Quando estou escrevendo minhas crônicas e contos, algumas vezes a coisa não rende. Depende muito do nosso momento, preocupações. Para mim, escrever vem de dentro pra fora, é colocar em letras e frases o que você tem no seu interior, e as vezes o nosso interior não está em um bom momento. Melhor dar um tempo. Eu paro, vou caminhar, pegar uns Pokémons, depois eu volto e vejo se a energia flui. Por isso gosto de escrever logo cedo, logo que acordo, dificilmente escrevo no final do dia, na madrugada. Outros escritores já possuem outra forma de se comportar, conheço um que adora escrever depois da meia noite. Depende mesmo de cada um.

Quando uma palavra ou expressão lhe escapam, você...
- Eu me socorro na tecnologia. Bendito Google!

Quando coloca The end é mesmo a palavra final ou faz o gênero arrependido cujo moto é work in progress?

- Tenho dificuldade em ficar revendo o que escrevi, alterando, atualizando. Como eu disse, escrevo para por para fora, e aquele momento de por para fora certamente será diferente de dias ou meses depois. Tanto que muitas vezes releio textos do Ladeira da Memória de anos atrás, que alguém clicou e o Wordpress me avisa o acesso, e me surpreendo. Fico pensando que não conseguiria escrever aquele texto, daquela forma, com aquela intensidade, hoje.

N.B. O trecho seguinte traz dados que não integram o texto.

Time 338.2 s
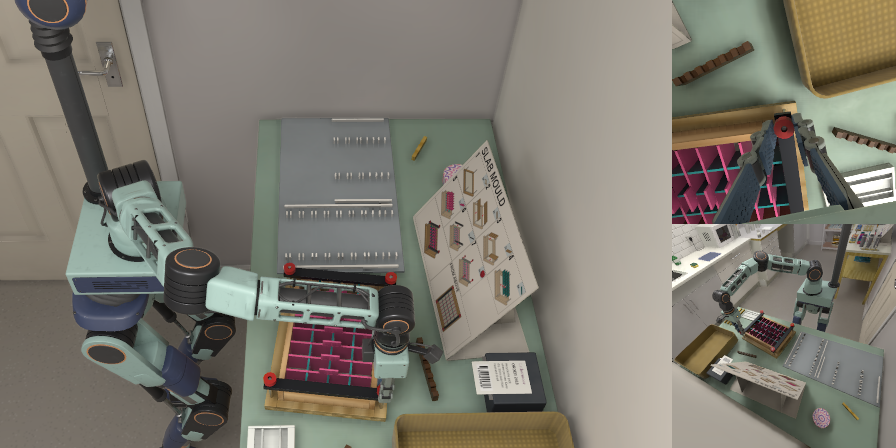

Qual foi o seu primeiro e decisivo ato literário?

- Tive dois: O primeiro, tentar encarar o desafio de escrever o romance. Ao vencer este e me convencer que poderia ser um redator de publicidade e também um escritor de literatura, surgiu o segundo. Quando escrevi os primeiros capítulos do romance e enviei para amigos criticarem, uma querida amiga do Rio, a Iza Tauil, me retornou dizendo que tinha gostado e que eu deveria montar um blog de crônicas e contos. Eu questionei a razão, que tipo de temas eu iria abordar, quem iria se interessar. E ela me disse que o estilo de texto que eu tinha era perfeito para um blog, que os temas viriam naturalmente. Nunca tinha pensado em me dedicar a isso. E aí, tentei. Era o ano de 2010.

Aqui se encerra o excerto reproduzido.